A. Jesse Jiryu Davis

unread,
Feb 19, 2025, 12:03:53 PMFeb 19
to raft...@googlegroups.com
If a leader doesn’t hear from a majority of followers (no heartbeats, no responses to AppendEntries) for an election timeout, the leader steps down and becomes a follower. 

In the meantime it thinks it’s a leader but it fails to commit any writes. In Raft’s default algorithm the leader also can’t serve reads during this time, because it checks for a majority on each read. If leases are enabled the leader can serve reads until it steps down. 

--
You received this message because you are subscribed to the Google Groups "raft-dev" group.
To unsubscribe from this group and stop receiving emails from it, send an email to raft-dev+u...@googlegroups.com.
To view this discussion visit https://groups.google.com/d/msgid/raft-dev/6084d581-c83f-4871-8809-3fadc0d1de14n%40googlegroups.com.

Archie Cobbs

unread,
Feb 19, 2025, 12:10:11 PMFeb 19
to raft...@googlegroups.com
On Wed, Feb 19, 2025 at 10:50 AM mlj <mlitt...@gmail.com> wrote:
I've been looking at the Raft Algorithm for the last couple of days and I've got a question that's bugging me, and I've not been able to find the answer.

This is a side note, but here's a general piece of advice that helps me avoid getting confused: With Raft it helps to avoid thinking in terms of "the state of the cluster". The only thing that is real is what each individual node thinks. If you have a cluster of size 3, then you have three (somewhat) independent facts F1, F2, F3. There is no single "global state". What Raft guarantees is certain restrictions on what combinations of F1, F2, and F3 are possible.
 
If B && C fail: A will continue to send them RPCs, get no reply but will continue a Leader and the cluster will remain "operational"??? Raft doesn't detect this as a failure mode?

In this scenario, all that matters is what A thinks. In this scenario A thinks that B and C are being extremely quiet :) The key side effect of that is that A will not be able to commit any changes, because it will never get a majority (2/3) of acknowledgements. Otherwise, everything is "normal".
 
It seems like there is a sensitivity (for lack of a better word ) concerning which nodes in the cluster have failed, and whether or not the cluster remains operational or not.

Raft doesn't provide answers to that question - i.e., whether the cluster has "failed" or what that even means.

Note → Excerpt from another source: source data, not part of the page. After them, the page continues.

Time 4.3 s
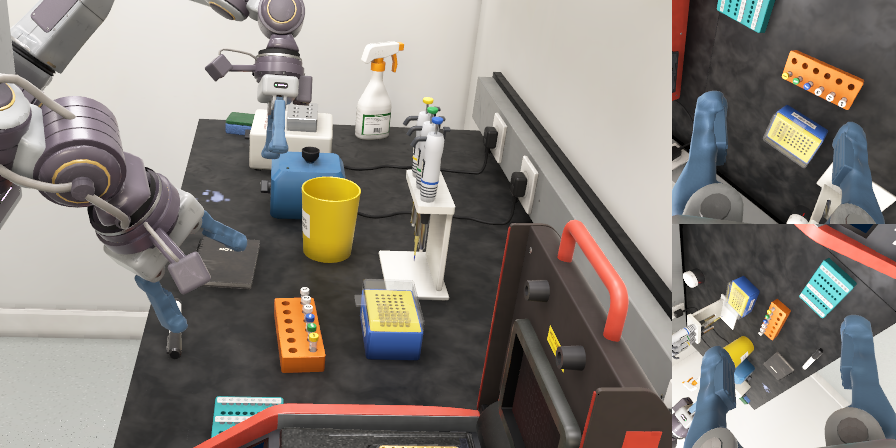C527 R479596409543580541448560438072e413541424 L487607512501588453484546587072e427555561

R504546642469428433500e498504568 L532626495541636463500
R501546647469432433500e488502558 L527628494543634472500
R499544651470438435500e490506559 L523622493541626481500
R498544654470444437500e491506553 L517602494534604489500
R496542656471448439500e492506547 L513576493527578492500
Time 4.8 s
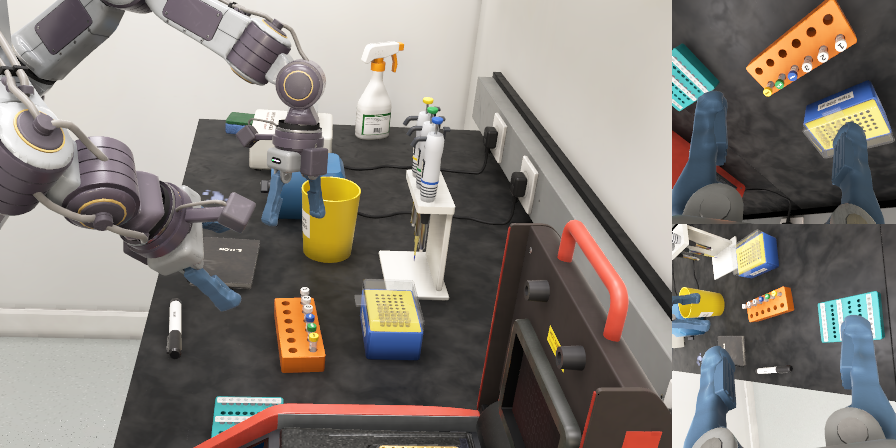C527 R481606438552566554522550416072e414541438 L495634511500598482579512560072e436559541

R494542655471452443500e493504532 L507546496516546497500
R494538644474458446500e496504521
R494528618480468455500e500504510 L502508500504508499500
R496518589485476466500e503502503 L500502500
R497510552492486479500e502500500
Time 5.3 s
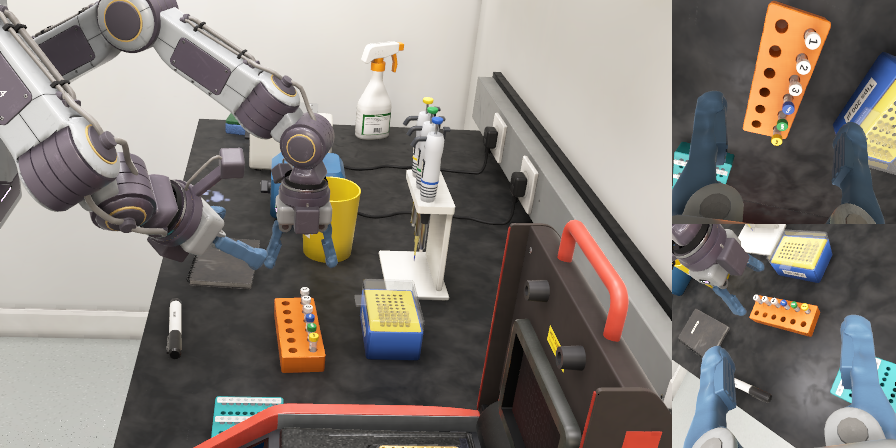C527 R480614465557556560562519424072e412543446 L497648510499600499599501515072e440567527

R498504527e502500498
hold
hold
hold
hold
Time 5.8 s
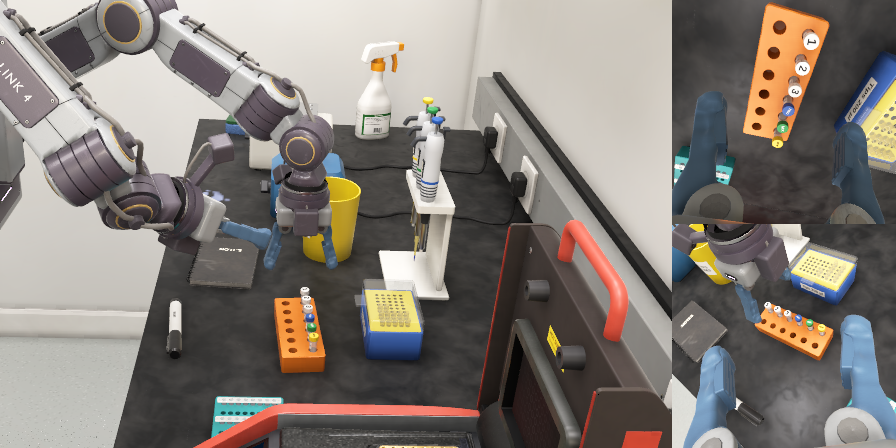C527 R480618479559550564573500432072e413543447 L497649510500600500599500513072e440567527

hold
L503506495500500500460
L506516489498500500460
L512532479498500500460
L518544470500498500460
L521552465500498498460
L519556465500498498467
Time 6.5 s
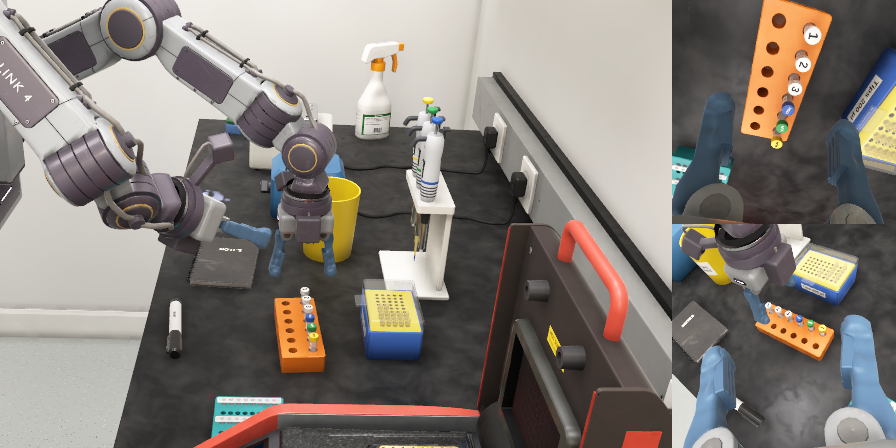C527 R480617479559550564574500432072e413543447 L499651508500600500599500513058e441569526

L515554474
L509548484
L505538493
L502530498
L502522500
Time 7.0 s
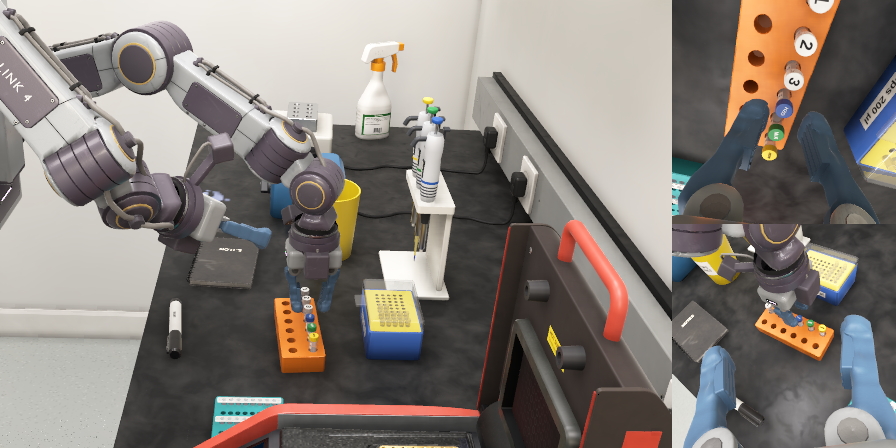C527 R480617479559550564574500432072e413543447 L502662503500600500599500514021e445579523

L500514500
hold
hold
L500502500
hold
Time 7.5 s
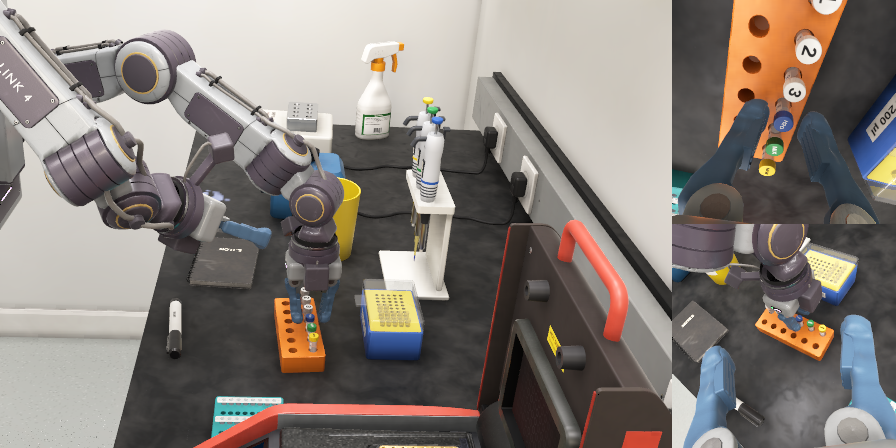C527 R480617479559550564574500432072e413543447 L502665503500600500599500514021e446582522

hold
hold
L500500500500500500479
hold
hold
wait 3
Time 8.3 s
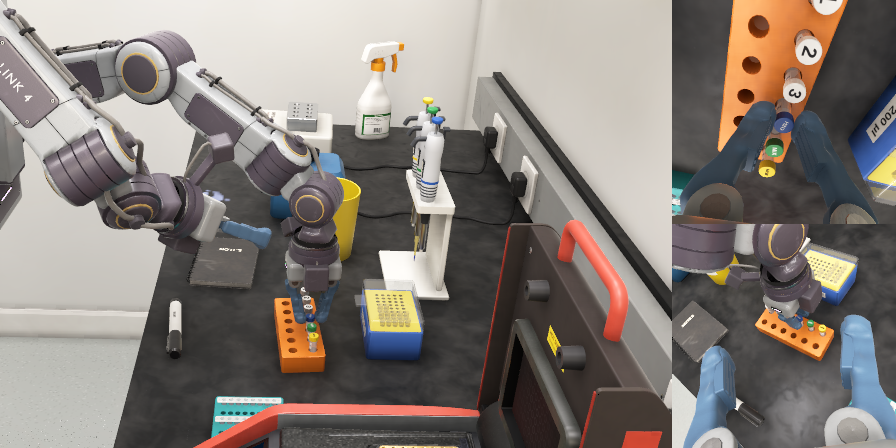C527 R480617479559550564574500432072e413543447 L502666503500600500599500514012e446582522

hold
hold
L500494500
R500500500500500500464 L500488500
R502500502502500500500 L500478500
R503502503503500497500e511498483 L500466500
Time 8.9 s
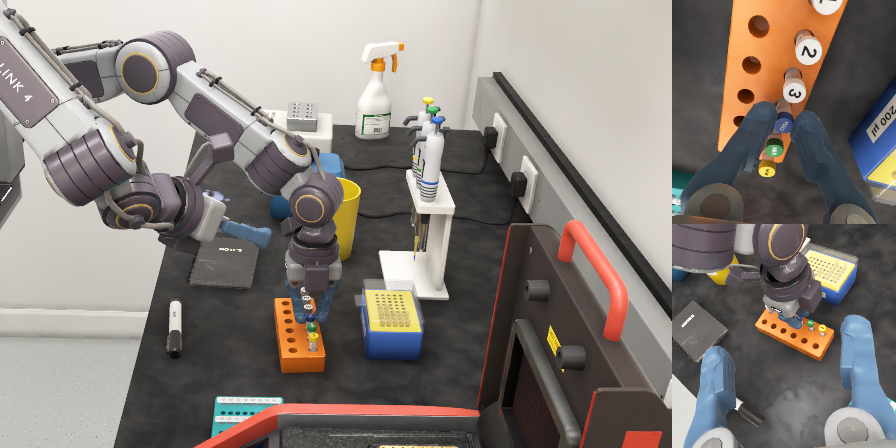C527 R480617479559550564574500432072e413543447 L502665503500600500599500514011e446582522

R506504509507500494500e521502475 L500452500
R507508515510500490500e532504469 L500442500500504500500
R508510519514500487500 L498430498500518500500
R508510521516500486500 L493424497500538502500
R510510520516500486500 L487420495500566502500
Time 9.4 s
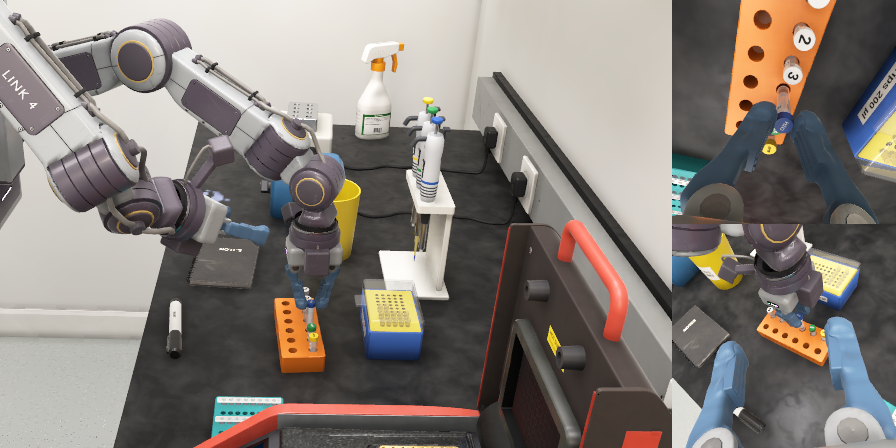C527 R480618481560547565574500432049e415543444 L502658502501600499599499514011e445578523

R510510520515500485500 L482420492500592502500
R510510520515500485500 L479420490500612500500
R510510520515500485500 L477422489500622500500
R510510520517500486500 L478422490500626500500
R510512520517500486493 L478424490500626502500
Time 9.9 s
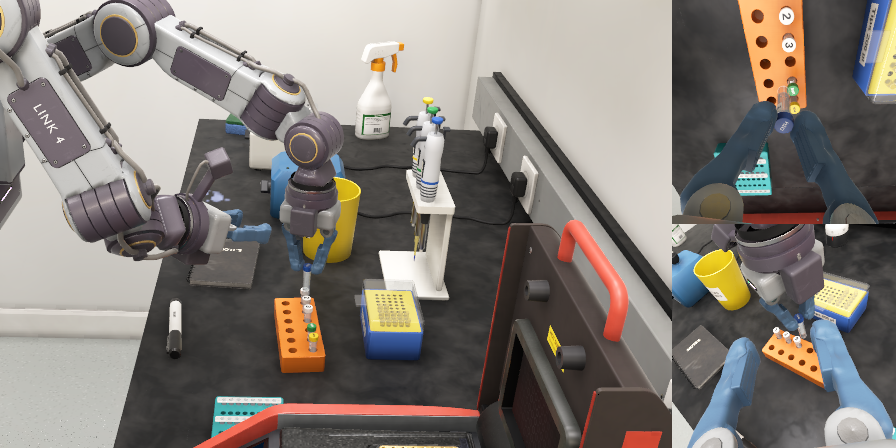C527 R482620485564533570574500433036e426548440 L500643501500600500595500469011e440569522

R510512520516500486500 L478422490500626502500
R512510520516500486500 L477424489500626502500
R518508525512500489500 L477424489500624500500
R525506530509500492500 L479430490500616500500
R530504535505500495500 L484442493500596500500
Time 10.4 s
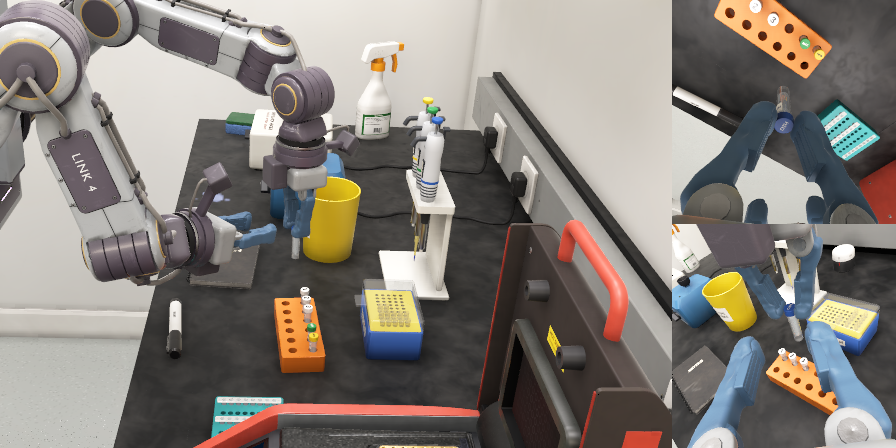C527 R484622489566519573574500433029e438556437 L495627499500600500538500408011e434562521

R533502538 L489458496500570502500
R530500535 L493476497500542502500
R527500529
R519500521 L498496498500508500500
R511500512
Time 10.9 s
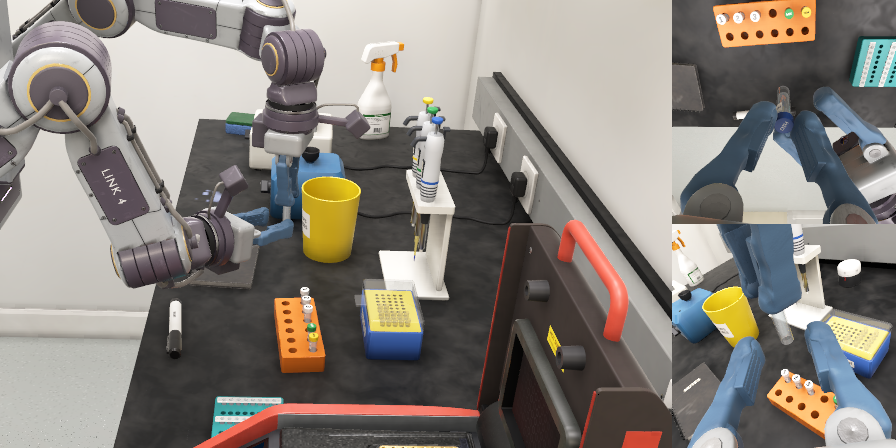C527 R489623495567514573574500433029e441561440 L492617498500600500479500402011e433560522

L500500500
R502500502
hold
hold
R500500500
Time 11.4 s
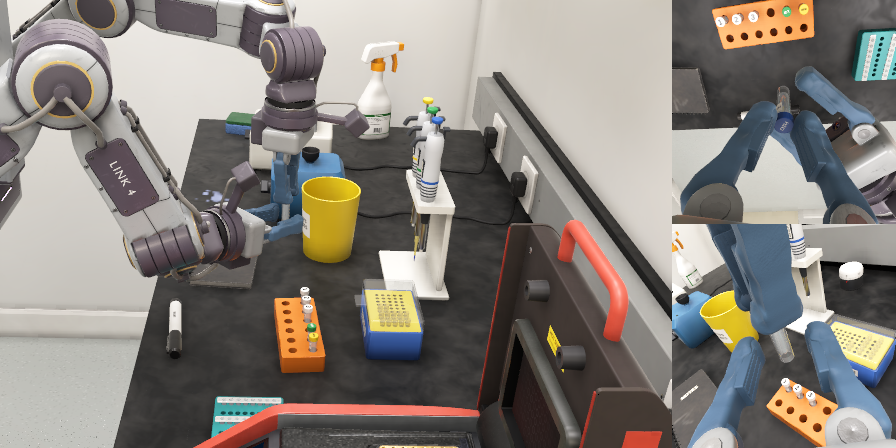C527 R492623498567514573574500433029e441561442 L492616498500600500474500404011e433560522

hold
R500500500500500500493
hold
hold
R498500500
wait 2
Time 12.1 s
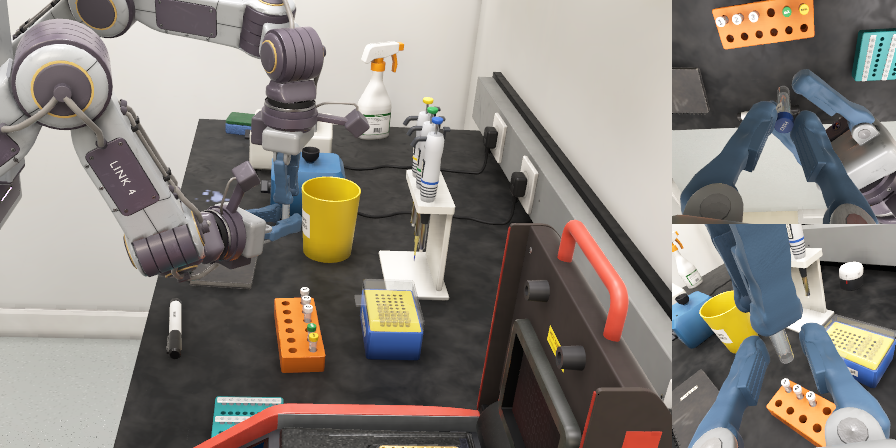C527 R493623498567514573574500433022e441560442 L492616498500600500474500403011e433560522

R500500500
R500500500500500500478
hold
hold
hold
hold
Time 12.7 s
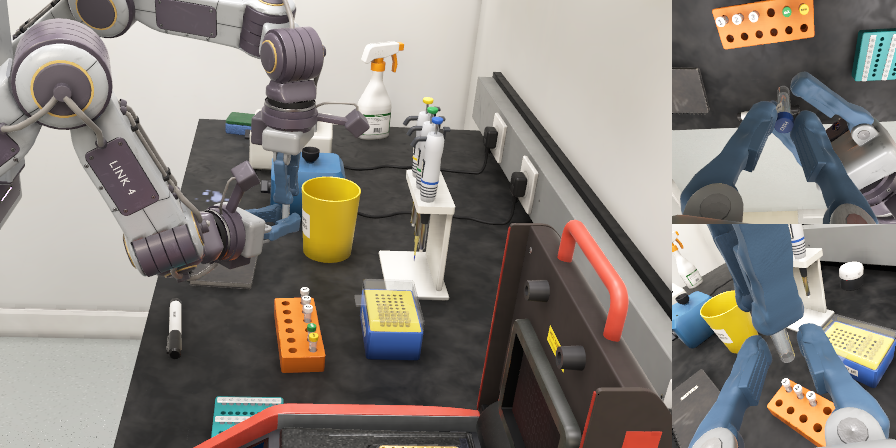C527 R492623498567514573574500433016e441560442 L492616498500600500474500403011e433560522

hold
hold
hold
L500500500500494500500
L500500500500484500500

But practically speaking: in my applications I have a periodic health checker that wakes up every five seconds and attempts to commit a read-only transaction. If it succeeds within a certain time frame then I declare that the cluster is "currently healthy".

On Wed, Feb 19, 2025 at 11:03 AM 'A. Jesse Jiryu Davis' via raft-dev <raft...@googlegroups.com> wrote:
If a leader doesn’t hear from a majority of followers (no heartbeats, no responses to AppendEntries) for an election timeout, the leader steps down and becomes a follower.

I don't think that is correct. The leader will just keep broadcasting into the void.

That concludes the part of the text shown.